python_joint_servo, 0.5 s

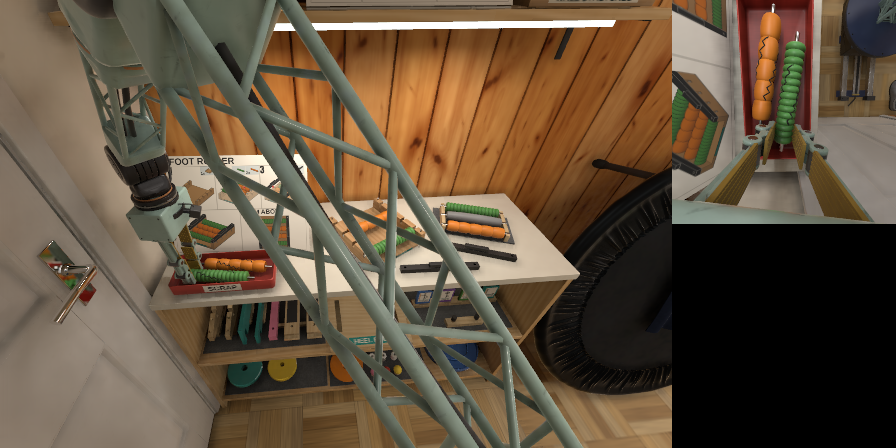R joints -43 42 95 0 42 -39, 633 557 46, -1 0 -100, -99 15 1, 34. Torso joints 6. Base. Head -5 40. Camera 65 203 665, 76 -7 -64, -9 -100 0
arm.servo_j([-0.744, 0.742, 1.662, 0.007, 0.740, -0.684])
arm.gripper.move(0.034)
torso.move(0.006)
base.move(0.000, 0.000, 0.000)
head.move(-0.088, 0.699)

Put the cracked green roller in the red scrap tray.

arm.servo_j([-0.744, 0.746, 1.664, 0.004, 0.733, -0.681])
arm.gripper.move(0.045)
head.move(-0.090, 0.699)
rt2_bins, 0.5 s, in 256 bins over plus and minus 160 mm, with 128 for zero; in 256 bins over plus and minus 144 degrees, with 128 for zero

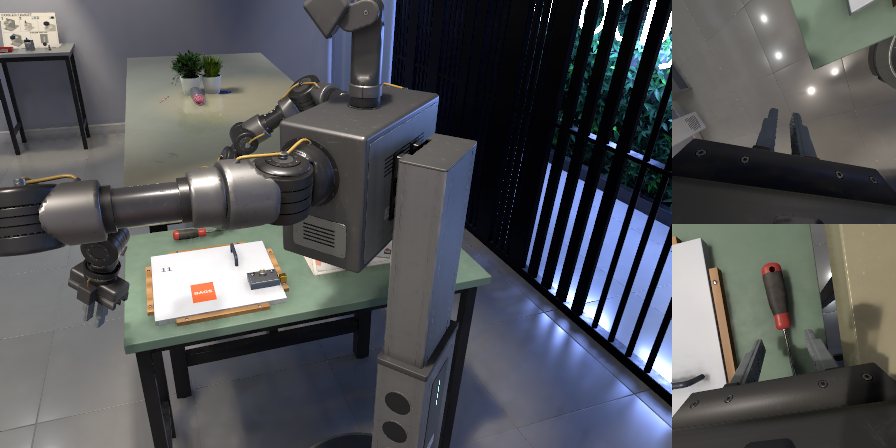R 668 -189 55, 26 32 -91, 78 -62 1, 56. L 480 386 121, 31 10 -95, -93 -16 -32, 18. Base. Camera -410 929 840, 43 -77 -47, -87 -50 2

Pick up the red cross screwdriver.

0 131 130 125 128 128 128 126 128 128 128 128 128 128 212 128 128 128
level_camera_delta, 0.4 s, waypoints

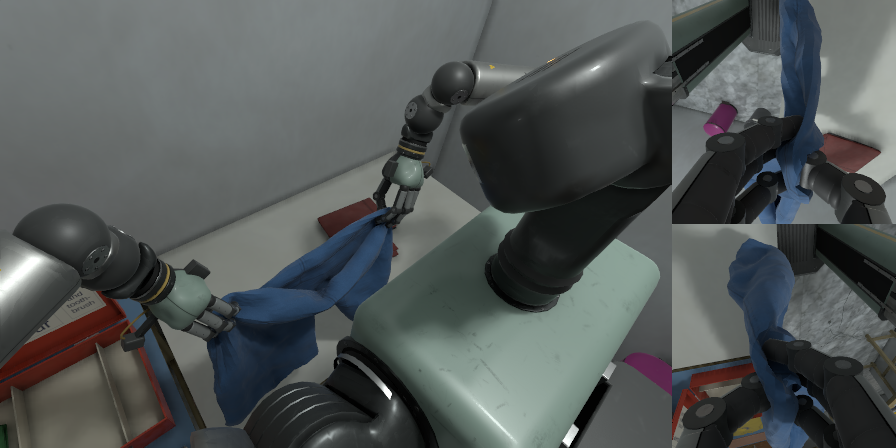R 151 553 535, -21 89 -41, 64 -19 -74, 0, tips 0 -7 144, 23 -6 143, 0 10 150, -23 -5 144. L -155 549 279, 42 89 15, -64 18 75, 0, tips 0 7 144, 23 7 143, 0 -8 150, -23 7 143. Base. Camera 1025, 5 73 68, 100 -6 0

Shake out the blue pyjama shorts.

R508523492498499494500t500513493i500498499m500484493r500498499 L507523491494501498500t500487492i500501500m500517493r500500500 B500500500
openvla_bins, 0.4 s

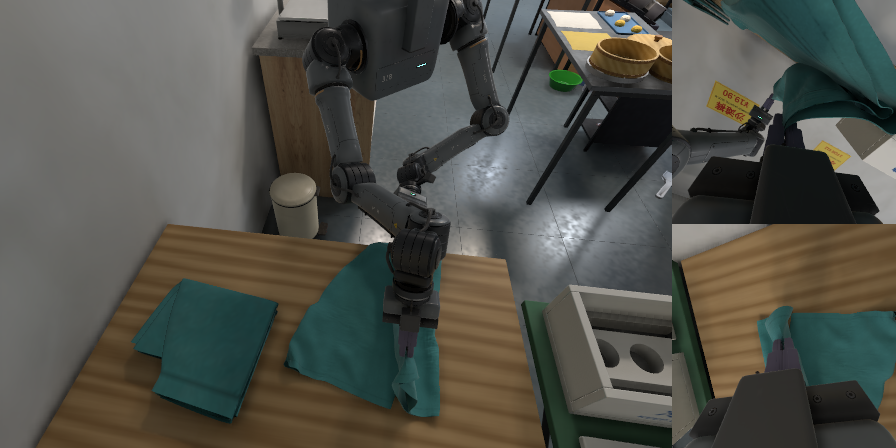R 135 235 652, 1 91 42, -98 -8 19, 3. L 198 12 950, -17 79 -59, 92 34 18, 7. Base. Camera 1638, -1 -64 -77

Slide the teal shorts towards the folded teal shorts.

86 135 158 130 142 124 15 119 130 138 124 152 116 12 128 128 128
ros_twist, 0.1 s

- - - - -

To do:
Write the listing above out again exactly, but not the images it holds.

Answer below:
python_joint_servo, 0.5 s

R joints -43 42 95 0 42 -39, 633 557 46, -1 0 -100, -99 15 1, 34. Torso joints 6. Base. Head -5 40. Camera 65 203 665, 76 -7 -64, -9 -100 0
arm.servo_j([-0.744, 0.742, 1.662, 0.007, 0.740, -0.684])
arm.gripper.move(0.034)
torso.move(0.006)
base.move(0.000, 0.000, 0.000)
head.move(-0.088, 0.699)

Put the cracked green roller in the red scrap tray.

arm.servo_j([-0.744, 0.746, 1.664, 0.004, 0.733, -0.681])
arm.gripper.move(0.045)
head.move(-0.090, 0.699)
rt2_bins, 0.5 s, in 256 bins over plus and minus 160 mm, with 128 for zero; in 256 bins over plus and minus 144 degrees, with 128 for zero

R 668 -189 55, 26 32 -91, 78 -62 1, 56. L 480 386 121, 31 10 -95, -93 -16 -32, 18. Base. Camera -410 929 840, 43 -77 -47, -87 -50 2

Pick up the red cross screwdriver.

0 131 130 125 128 128 128 126 128 128 128 128 128 128 212 128 128 128
level_camera_delta, 0.4 s, waypoints

R 151 553 535, -21 89 -41, 64 -19 -74, 0, tips 0 -7 144, 23 -6 143, 0 10 150, -23 -5 144. L -155 549 279, 42 89 15, -64 18 75, 0, tips 0 7 144, 23 7 143, 0 -8 150, -23 7 143. Base. Camera 1025, 5 73 68, 100 -6 0

Shake out the blue pyjama shorts.

R508523492498499494500t500513493i500498499m500484493r500498499 L507523491494501498500t500487492i500501500m500517493r500500500 B500500500
openvla_bins, 0.4 s

R 135 235 652, 1 91 42, -98 -8 19, 3. L 198 12 950, -17 79 -59, 92 34 18, 7. Base. Camera 1638, -1 -64 -77

Slide the teal shorts towards the folded teal shorts.

86 135 158 130 142 124 15 119 130 138 124 152 116 12 128 128 128
ros_twist, 0.1 s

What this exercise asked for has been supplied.